Type I collagen gel in seeding medium improves murine mesencymal stem cell loading onto the scaffold, increases their subsequent proliferation, and enhances culture mineralization.

作者信息

Eslaminejad Mohamadreza Baghaban, Mirzadeh Hamid, Nickmahzar Aghbibi, Mohamadi Yossef, Mivehchi Houri

机构信息

Stem Cell Department, Cell Sciences Research Center, Royan Institute, ACECR, Tehran, Iran.

出版信息

J Biomed Mater Res B Appl Biomater. 2009 Aug;90(2):659-67. doi: 10.1002/jbm.b.31332.

DOI:10.1002/jbm.b.31332
PMID:19204919
Abstract

Collagen I as a major organic component of bone matrix may be important for establishment and maintenance of mesenchymal stem cells (MSCs) in osteogenic 3D culture.

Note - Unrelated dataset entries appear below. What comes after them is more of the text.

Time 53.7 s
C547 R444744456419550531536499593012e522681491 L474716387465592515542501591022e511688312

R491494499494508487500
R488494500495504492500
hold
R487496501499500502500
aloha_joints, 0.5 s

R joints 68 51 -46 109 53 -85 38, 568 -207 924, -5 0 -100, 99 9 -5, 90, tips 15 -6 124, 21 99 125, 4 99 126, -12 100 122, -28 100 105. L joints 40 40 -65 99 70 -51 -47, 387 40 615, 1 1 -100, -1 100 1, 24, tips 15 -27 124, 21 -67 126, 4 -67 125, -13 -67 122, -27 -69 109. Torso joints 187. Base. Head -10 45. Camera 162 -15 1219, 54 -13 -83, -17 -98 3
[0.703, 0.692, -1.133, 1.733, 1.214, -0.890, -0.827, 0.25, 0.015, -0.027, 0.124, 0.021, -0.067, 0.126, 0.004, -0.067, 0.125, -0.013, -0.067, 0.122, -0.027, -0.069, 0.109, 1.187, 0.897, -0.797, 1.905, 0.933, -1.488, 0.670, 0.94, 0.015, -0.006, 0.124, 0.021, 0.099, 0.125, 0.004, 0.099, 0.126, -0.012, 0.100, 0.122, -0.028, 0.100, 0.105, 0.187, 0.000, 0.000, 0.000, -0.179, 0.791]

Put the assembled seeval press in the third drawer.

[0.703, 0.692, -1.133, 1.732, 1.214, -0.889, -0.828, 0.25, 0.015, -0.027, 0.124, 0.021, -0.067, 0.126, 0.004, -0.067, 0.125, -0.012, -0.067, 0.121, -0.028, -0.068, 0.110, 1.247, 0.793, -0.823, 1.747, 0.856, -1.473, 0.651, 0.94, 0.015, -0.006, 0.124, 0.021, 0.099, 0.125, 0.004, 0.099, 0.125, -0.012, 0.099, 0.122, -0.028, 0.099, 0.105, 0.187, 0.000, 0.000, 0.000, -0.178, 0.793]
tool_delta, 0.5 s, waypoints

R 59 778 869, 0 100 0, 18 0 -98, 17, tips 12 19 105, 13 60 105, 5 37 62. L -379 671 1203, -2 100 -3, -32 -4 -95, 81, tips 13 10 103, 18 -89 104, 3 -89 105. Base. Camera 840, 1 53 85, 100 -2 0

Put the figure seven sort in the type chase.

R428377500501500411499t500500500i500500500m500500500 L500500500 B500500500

To explore this subject, murine marrow-derived MSCs were seeded onto hybrid scaffolds of alginate/gelatin/beta-tricalcium phosphate in a medium either with or without collagen I gel. The cultures were then provided with osteogenic medium and incubated for three weeks during which loading efficiency, cell proliferation and the culture mineralization were quantified and statistically compared. According to the findings, in culture with collagen, although about 60% of the cells left the scaffolds, the remaining cells, however, proliferated extensively with a population doubling number (PDN) equivalent to 2.46 +/- 0.31 and organized as cell aggregations that were heavily mineralized (calcium concentration = 1.017 +/- 0.141 mM per scaffold), whereas in the culture without collagen, about 75% of the cells left the scaffolds, less cell proliferation occurred (PDN = 1.48 +/- 0.29) and no cell aggregation was observed. The calcium concentration in this culture was 0.185 +/- 0.029 mM per scaffold. All these differences were statistically significant (p < 0.001). Taken together, these data suggested that using the collagen I in seeding medium could help mMSCs loading into the scaffold, enhance their subsequent proliferation, and increase calcium deposition in 3D culture system.

摘要

作为骨基质主要有机成分的I型胶原蛋白,对于间充质干细胞(MSC)在成骨三维培养中的建立和维持可能具有重要意义。为了探究这一课题,将小鼠骨髓来源的间充质干细胞接种到藻酸盐/明胶/β-磷酸三钙的混合支架上,置于添加或不添加I型胶原蛋白凝胶的培养基中。然后向培养物中加入成骨培养基并孵育三周,在此期间对加载效率、细胞增殖和培养矿化进行定量并进行统计学比较。根据研究结果,在含有胶原蛋白的培养中,尽管约60%的细胞离开支架,但其余细胞大量增殖,群体倍增数(PDN)相当于2.46±0.31,并组织形成大量矿化的细胞聚集体(钙浓度=每个支架1.017±0.141 mM),而在不含胶原蛋白的培养中,约75%的细胞离开支架,细胞增殖较少(PDN=1.48±0.29),且未观察到细胞聚集。该培养中每个支架的钙浓度为0.185±0.029 mM。所有这些差异均具有统计学意义(p<0.001)。综上所述,这些数据表明,在接种培养基中使用I型胶原蛋白有助于小鼠间充质干细胞加载到支架中,增强其随后的增殖,并增加三维培养系统中的钙沉积。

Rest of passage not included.